The simple truth of the matter is that Brady really doesn't need Moss to succeed, and the record bears it out. Brady is simply not a good deep ball thrower, but sometimes he would find Moss deep and sometimes Moss would have to make an acrobatic catch on a deep ball. Brady is at his best in dump passes, screen passes and intermediate slants, sideline lasers and crosses. Brady has never been a home run ball thrower, plain and simple. The few he completes doesn't justify the many he misfires on.

Instead, Brady is a brilliant game manager, who distributes the ball better than any quarterback in the league. Moss doesn't fit this style. Moss wants the ball deep, take a few plays off, then another deep one, and so on.
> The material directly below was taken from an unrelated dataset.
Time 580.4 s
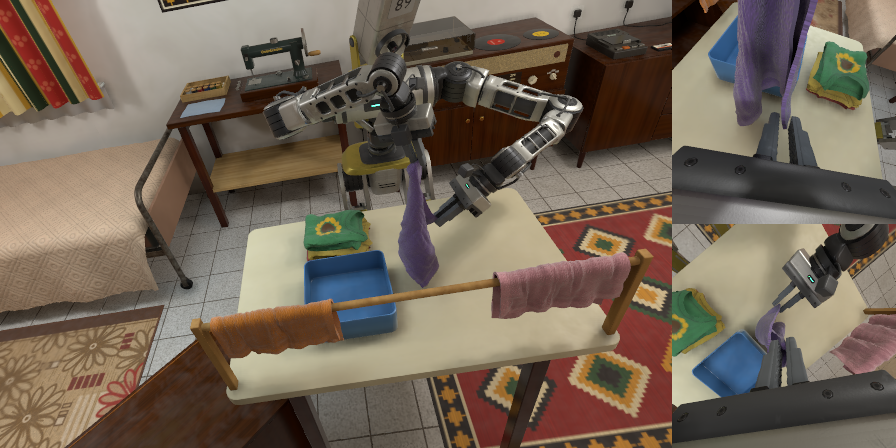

Moss tried to adapt to the Patriot style, but it eventually morphed into stinkers like last year's Carolina game and a shutout like Monday night's Miami game.

It seems like the Patriots geared up for this eventuality. They now have two talented rookie tight ends, Aaron Hernandez and Rob Gronkowski. They now have Brandon Tate, who also looks like a primo kickoff returner. And they still have Welker, who can still get open with the best of them. Brady will be fine without Moss, but he may not actually verbalize that thought.

Moss rambled on and on in a 15-minute presser after the Patriots beat Cincinnati in the season opener about how unhappy he was here in New England despite the fact that his team had just won, and now he's finally gone. Like Terrell Owens, he wears out his welcome rather quickly. The Patriots need to end this practice of bringing in these high maintenance superstars and just get back to Patriot football.

In other words, no more deals with the devil.